路嘉怡心里头憋了一团气,从西北回来就憋到如今。

看她一副软糯地打马虎眼的样子,只觉得十分的膈应。好似只要遇上什么事,只要是她心里有鬼,她都是这般打马虎眼。许多事真的不能细思,细思极恐。不知何时,单纯如莲的安玲珑在他心里渐渐变成了汲汲营营的后宅妇人的模样。

“玲珑,你若是无其他事,就先回去吧。”

路嘉怡不想谈,他怕问得多破灭得更多,今天就到此为止:“我还有些功课要做,就先回去了。”

说罢,不等安玲珑说话,他人就已经折回了寺庙。

为着这些日子路嘉怡的避而不见和态度冷淡,安玲珑已经焦虑得几宿没睡好。此时看他头也不回地回去读书,她终究是没克制住脾气,将手里的茶杯砸到了地上。

“不行,不行,不行!”安玲珑犹如一只即将失去吊在嘴边食物的困兽,搭在扶手上的手不停地颤抖,“我花了多少时日多少心力才促成如今的局面,安琳琅的命都送了,怎么能便宜了别的女人?怎么可以让它功亏一篑!我得想办法,我得想想办法……”

“姑娘,姑娘……”

芍药怕了情绪不稳定时候的她,生怕她暴起拿碎瓷片刮她:“不如咱们先回去吧?”

说着,她目光扫向四周。

在厢房敞开门的正前方,一个拿着扫把簸箕的小沙弥远远地看着他们。

安玲珑将这口气硬生生憋回肚子里,黑着脸离开了白象寺。

……

金陵这边一向顺风顺水的女主遭遇了危机,过得水生火热之事安琳琅是想不到。她在确定食肆一切准备就绪,五娘将所需的食材全采买齐全以后,就准备开张。

这个食肆已经准备了许久,为了筹备食肆还差点卖了玉哥儿的清白,开张自然是重中之重。

“不过在开张之前,先把牌匾给定好。”

安琳琅一早打听过了,一块牌匾加急做的话,三天就能拿到手。方老汉和方婆子两人合计了一下,这个月初十是黄道吉日。宜动土、宜开张、宜嫁娶、宜置业,可是个特别好的日子。安琳琅于是让南奴去木匠铺子将周攻玉一早写好的‘西风食肆’的牌匾拿回来。

他才刚一走,食肆门口突然聚集了一群人。是在附近书院读书的年轻人,似乎起了争执,吵吵闹闹的。
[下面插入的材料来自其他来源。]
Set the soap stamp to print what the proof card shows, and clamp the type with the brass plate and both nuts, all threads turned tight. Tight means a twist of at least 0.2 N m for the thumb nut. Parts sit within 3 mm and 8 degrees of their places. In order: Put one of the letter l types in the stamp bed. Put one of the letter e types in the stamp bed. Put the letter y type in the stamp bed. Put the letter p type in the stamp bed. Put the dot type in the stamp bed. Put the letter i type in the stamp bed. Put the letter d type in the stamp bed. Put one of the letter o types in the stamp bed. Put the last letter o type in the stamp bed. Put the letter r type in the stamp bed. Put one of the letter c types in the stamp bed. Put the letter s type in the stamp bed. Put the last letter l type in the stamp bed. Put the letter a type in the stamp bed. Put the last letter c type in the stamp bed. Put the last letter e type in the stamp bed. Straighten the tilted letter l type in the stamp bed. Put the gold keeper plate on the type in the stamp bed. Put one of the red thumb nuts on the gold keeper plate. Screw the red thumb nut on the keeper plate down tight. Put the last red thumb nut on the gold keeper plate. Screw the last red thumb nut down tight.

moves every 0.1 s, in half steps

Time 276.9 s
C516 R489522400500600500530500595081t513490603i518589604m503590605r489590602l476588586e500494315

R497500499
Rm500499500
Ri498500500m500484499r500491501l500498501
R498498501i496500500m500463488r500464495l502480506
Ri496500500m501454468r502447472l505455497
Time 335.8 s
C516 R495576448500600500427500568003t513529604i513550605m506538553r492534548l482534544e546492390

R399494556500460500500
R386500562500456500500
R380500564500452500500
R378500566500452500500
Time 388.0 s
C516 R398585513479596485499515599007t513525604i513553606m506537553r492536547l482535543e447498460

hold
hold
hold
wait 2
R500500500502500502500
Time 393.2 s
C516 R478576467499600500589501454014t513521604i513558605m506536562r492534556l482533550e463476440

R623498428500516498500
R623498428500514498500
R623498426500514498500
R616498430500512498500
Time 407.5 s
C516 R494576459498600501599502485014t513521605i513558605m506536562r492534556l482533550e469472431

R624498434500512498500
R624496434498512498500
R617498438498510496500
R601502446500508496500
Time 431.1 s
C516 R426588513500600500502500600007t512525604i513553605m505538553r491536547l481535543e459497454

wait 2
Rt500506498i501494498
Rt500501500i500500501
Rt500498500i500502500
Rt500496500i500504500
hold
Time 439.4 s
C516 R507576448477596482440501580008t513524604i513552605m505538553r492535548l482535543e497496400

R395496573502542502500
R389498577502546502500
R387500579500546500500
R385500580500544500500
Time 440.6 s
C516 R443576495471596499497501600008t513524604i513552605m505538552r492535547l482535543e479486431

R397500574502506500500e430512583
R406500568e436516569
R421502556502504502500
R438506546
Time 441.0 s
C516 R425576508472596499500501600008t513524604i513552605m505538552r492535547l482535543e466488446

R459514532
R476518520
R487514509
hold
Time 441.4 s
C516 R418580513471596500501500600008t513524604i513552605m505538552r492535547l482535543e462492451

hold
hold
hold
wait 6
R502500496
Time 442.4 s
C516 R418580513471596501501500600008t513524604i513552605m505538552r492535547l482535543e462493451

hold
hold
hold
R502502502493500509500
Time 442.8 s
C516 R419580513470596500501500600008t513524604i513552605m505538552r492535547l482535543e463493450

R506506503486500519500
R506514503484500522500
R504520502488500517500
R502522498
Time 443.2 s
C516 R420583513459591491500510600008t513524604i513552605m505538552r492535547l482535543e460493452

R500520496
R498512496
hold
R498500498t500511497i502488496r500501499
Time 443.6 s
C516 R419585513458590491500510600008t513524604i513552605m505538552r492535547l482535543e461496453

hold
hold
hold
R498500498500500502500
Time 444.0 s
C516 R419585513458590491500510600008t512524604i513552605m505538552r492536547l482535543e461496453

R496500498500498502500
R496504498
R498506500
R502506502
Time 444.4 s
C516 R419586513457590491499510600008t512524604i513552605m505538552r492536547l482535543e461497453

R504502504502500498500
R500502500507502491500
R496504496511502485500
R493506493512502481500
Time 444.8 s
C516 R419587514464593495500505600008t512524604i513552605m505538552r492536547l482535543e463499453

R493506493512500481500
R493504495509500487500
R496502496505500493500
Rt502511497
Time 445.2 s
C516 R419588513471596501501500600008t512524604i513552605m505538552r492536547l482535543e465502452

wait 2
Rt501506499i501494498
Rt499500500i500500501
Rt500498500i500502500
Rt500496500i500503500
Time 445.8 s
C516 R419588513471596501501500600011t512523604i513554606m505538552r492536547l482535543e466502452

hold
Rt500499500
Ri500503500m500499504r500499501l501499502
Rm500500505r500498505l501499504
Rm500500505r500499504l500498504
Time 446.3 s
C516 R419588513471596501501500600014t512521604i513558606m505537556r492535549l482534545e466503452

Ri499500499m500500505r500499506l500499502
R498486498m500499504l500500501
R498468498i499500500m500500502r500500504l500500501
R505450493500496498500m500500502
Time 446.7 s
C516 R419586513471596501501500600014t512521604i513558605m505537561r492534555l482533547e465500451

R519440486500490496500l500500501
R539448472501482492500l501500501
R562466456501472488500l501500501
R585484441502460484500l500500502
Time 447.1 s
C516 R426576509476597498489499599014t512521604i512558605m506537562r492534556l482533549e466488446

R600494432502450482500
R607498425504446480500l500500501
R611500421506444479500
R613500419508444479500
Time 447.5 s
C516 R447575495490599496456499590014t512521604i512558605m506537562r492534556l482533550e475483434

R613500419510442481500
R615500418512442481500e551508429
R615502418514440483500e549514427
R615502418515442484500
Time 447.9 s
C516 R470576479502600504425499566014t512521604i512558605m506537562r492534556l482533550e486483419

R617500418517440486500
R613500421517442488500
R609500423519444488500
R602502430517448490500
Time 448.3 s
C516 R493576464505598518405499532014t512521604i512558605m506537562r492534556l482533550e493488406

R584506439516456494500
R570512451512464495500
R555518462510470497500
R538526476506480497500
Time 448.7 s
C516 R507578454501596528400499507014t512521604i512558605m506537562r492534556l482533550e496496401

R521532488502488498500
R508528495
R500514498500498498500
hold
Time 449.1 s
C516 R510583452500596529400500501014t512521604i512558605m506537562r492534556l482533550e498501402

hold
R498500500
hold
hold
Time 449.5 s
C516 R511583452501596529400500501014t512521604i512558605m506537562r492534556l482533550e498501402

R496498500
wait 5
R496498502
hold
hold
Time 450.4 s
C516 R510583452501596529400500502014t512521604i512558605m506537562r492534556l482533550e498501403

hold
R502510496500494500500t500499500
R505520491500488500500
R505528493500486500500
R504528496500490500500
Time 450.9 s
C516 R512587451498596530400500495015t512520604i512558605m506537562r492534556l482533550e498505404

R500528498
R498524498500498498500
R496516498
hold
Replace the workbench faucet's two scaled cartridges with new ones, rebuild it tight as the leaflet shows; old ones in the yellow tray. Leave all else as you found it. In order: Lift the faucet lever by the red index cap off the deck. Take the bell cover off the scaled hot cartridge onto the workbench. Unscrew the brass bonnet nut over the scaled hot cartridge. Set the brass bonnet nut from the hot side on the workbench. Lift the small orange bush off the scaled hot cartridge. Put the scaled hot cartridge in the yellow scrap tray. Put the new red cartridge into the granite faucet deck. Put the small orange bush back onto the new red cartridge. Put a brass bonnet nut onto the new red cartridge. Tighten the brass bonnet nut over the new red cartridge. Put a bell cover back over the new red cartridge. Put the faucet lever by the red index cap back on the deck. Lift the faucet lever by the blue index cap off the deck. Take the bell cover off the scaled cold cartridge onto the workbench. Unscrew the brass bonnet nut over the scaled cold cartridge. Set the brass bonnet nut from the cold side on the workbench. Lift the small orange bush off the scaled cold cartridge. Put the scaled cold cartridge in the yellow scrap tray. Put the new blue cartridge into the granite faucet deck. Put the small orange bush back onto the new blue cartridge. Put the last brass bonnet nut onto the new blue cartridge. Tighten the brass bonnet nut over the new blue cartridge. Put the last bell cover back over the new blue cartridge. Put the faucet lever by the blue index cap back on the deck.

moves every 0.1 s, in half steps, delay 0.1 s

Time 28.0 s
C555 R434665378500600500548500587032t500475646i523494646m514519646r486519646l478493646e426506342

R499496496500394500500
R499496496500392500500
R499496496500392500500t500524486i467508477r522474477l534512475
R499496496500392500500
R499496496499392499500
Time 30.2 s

“我们打赌如何?你我当中比试一把。看看到底是你的才学名副其实,还是我更得应该先生和同窗们的赞誉和赏识?”其中一个方脸的书生大声嚷嚷道。

“比就比!你莫以为大庭广众之下我就怕了你不成!”另一个清秀的书生站出来,因为生气,脸都气红了。

“这可是你说的!大伙儿可都听见了!”方脸的书生一手抓着一本卷起来的书,一手拉着那清秀书生的胳膊当众宣布道,“咱们就在这家店铺比!到时候大家都来做个见证。届时,就请到长治人随意以一个题目作诗。你我二人分别作诗,作完就当众诵读。”

“一言为定!”那清秀书生一咬牙,怒道,“谁输了谁就请当日所有到场之人用午膳。”

“一言为定!”

布景板安琳琅和周攻玉对视一眼,惊喜又无语:天降馅饼砸头上?鹬蚌相争渔翁得利?